小米 MiMo TTS

Text-to-speech using Xiaomi MiMo TTS API. Generates WAV audio files. Triggers when user says "send voice message", "voice reply", "read to me", "use clip voice", or any TTS-related request. Supports style control and fine-grained audio tags.

Audits

Pending

ClawScanPass

Agentic behavior and permission review.

Static analysisPass

Pattern checks against bundled files.

VirusTotalPending

Multi-engine malware detections and file reputation.

Install

openclaw skills install mimo-tts

Xiaomi MiMo TTS

Quick Usage

Just say "send voice" + what you want me to say, or describe the voice style you want.

Default Config

Default Voice: default_zh (Chinese female)
Default Style: <style>夹子音</style> (cute/clip voice, used when no style specified)

Available Voices

Voice Name	voice parameter
MiMo-Default	`mimo_default`
MiMo-Chinese-Female	`default_zh`
MiMo-English-Female	`default_eh`

Style Control

Overall Style (at the beginning of text)

Style Type	Examples
Speed Control	变快 (faster) / 变慢 (slower)
Emotion	开心 (happy) / 悲伤 (sad) / 生气 (angry)
Character	孙悟空 (Wukong) / 林黛玉 (Lin Daiyu)
Style Variations	悄悄话 (whisper) / 夹子音 (clip voice) / 台湾腔 (Taiwanese accent)
Dialect	东北话 (Northeast) / 四川话 (Sichuan) / 河南话 (Henan) / 粤语 (Cantonese)

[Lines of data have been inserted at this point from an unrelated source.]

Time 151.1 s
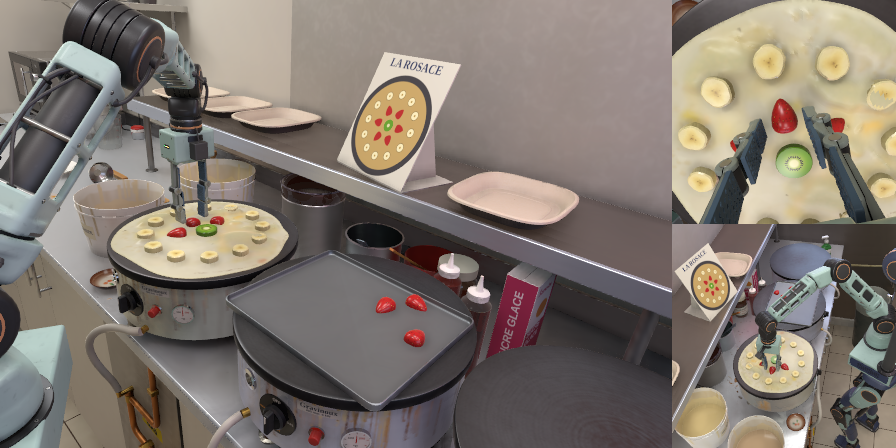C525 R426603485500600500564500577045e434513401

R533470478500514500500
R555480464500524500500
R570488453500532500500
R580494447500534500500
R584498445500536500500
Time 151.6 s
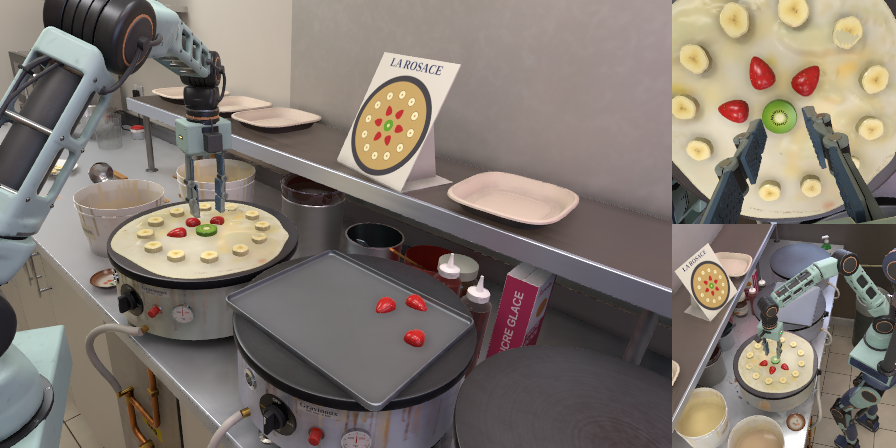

Format: <style>style1 style2</style>text to synthesize

Audio Tags (Fine-grained Control)

Use () to annotate emotion, speed, pauses, breathing, etc:

Tag	Description	Example
（紧张，深呼吸）	Multi-emotion combo	（紧张，深呼吸）呼……冷静，冷静
（语速加快）	Speed change	（语速加快，碎碎念）
（小声）	Volume control	（小声）哎呀，领带歪没歪？
（长叹一口气）	Sigh	（长叹一口气）
（咳嗽）	Cough	（咳嗽）简直能把人骨头冻透了
（沉默片刻）	Pause	（沉默片刻）
（苦笑）	Bitter smile	（苦笑）呵，没如果了
（提高音量喊话）	Loud shout	（提高音量喊话）大姐！这鱼新鲜着呢！
（极其疲惫，有气无力）	Exhausted	师傅……到地方了叫我一声……
（寒冷导致的急促呼吸）	Environmental	呼——呼——这、这大兴安岭的雪……

Synthesis Example:

import os
import base64
from openai import OpenAI

client = OpenAI(
    api_key=os.environ.get("MIMO_API_KEY"),
    base_url="https://api.xiaomimimo.com/v1"
)

# Clip voice style
text = "<style>夹子音</style>主人～我来啦！今天有什么需要帮忙的吗～"

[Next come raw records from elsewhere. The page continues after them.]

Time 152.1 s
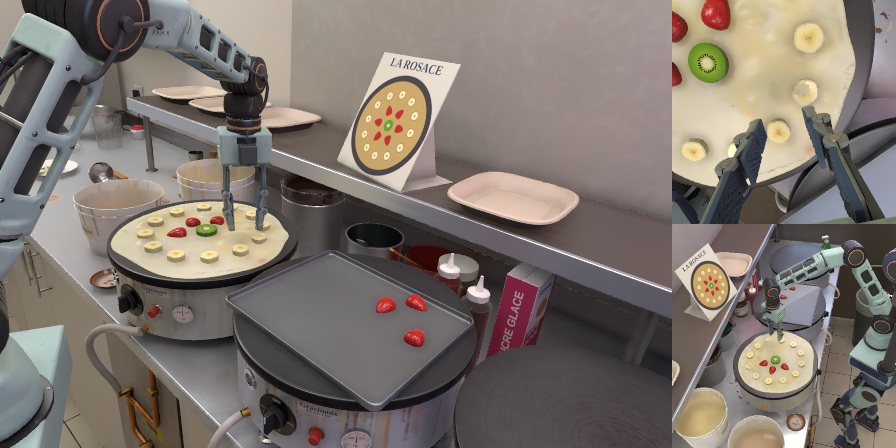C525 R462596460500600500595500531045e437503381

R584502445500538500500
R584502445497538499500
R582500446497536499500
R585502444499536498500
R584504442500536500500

completion = client.chat.completions.create(
    model="mimo-v2-tts",
    messages=[
        {"role": "user", "content": "你好"},
        {"role": "assistant", "content": text}
    ],
    audio={"format": "wav", "voice": "default_zh"}
)

audio_bytes = base64.b64decode(completion.choices[0].message.audio.data)
with open("output.wav", "wb") as f:
    f.write(audio_bytes)

Notes

Target text must be in the assistant role message, not in user
<style> tag must be at the beginning of target text
For singing: <style>唱歌</style>target text
Returns base64-encoded WAV audio

Script Usage

Use scripts/mimo_tts.py for speech synthesis:

MIMO_API_KEY=your_api_key python3 scripts/mimo_tts.py "text to synthesize" --voice default_zh --style "夹子音" --output output.wav

Note: Set MIMO_API_KEY environment variable or configure in OpenClaw settings.